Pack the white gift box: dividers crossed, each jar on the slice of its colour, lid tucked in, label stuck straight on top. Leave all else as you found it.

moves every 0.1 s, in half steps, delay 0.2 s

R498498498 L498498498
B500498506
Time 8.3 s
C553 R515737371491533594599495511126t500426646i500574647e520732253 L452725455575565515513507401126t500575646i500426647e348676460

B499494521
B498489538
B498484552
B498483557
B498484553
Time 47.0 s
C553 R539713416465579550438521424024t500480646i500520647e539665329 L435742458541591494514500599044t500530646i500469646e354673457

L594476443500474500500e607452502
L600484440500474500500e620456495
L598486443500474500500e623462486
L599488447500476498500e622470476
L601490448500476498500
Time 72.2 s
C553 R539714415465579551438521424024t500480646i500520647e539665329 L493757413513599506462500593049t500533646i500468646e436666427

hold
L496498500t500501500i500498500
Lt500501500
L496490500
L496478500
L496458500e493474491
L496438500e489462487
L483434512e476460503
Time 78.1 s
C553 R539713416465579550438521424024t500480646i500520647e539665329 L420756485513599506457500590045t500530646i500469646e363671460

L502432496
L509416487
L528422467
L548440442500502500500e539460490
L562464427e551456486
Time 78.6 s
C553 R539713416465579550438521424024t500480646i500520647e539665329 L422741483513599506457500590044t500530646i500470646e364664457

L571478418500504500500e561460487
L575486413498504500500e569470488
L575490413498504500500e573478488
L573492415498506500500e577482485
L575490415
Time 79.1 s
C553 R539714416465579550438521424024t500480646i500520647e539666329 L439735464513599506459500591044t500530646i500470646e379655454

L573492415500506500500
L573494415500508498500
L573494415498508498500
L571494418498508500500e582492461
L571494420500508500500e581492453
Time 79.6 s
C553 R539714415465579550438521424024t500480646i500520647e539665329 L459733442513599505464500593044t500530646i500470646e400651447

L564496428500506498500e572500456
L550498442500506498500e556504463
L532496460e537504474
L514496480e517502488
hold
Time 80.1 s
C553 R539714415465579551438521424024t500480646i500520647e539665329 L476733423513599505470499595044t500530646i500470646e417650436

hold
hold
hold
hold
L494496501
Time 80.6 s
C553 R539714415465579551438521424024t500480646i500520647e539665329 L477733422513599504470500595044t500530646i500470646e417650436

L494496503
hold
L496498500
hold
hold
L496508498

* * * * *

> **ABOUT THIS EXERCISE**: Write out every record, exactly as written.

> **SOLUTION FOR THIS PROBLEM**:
Pack the white gift box: dividers crossed, each jar on the slice of its colour, lid tucked in, label stuck straight on top. Leave all else as you found it.

moves every 0.1 s, in half steps, delay 0.2 s

R498498498 L498498498
B500498506
Time 8.3 s
C553 R515737371491533594599495511126t500426646i500574647e520732253 L452725455575565515513507401126t500575646i500426647e348676460

B499494521
B498489538
B498484552
B498483557
B498484553
Time 47.0 s
C553 R539713416465579550438521424024t500480646i500520647e539665329 L435742458541591494514500599044t500530646i500469646e354673457

L594476443500474500500e607452502
L600484440500474500500e620456495
L598486443500474500500e623462486
L599488447500476498500e622470476
L601490448500476498500
Time 72.2 s
C553 R539714415465579551438521424024t500480646i500520647e539665329 L493757413513599506462500593049t500533646i500468646e436666427

hold
L496498500t500501500i500498500
Lt500501500
L496490500
L496478500
L496458500e493474491
L496438500e489462487
L483434512e476460503
Time 78.1 s
C553 R539713416465579550438521424024t500480646i500520647e539665329 L420756485513599506457500590045t500530646i500469646e363671460

L502432496
L509416487
L528422467
L548440442500502500500e539460490
L562464427e551456486
Time 78.6 s
C553 R539713416465579550438521424024t500480646i500520647e539665329 L422741483513599506457500590044t500530646i500470646e364664457

L571478418500504500500e561460487
L575486413498504500500e569470488
L575490413498504500500e573478488
L573492415498506500500e577482485
L575490415
Time 79.1 s
C553 R539714416465579550438521424024t500480646i500520647e539666329 L439735464513599506459500591044t500530646i500470646e379655454

L573492415500506500500
L573494415500508498500
L573494415498508498500
L571494418498508500500e582492461
L571494420500508500500e581492453
Time 79.6 s
C553 R539714415465579550438521424024t500480646i500520647e539665329 L459733442513599505464500593044t500530646i500470646e400651447

L564496428500506498500e572500456
L550498442500506498500e556504463
L532496460e537504474
L514496480e517502488
hold
Time 80.1 s
C553 R539714415465579551438521424024t500480646i500520647e539665329 L476733423513599505470499595044t500530646i500470646e417650436

hold
hold
hold
hold
L494496501
Time 80.6 s
C553 R539714415465579551438521424024t500480646i500520647e539665329 L477733422513599504470500595044t500530646i500470646e417650436

L494496503
hold
L496498500
hold
hold
L496508498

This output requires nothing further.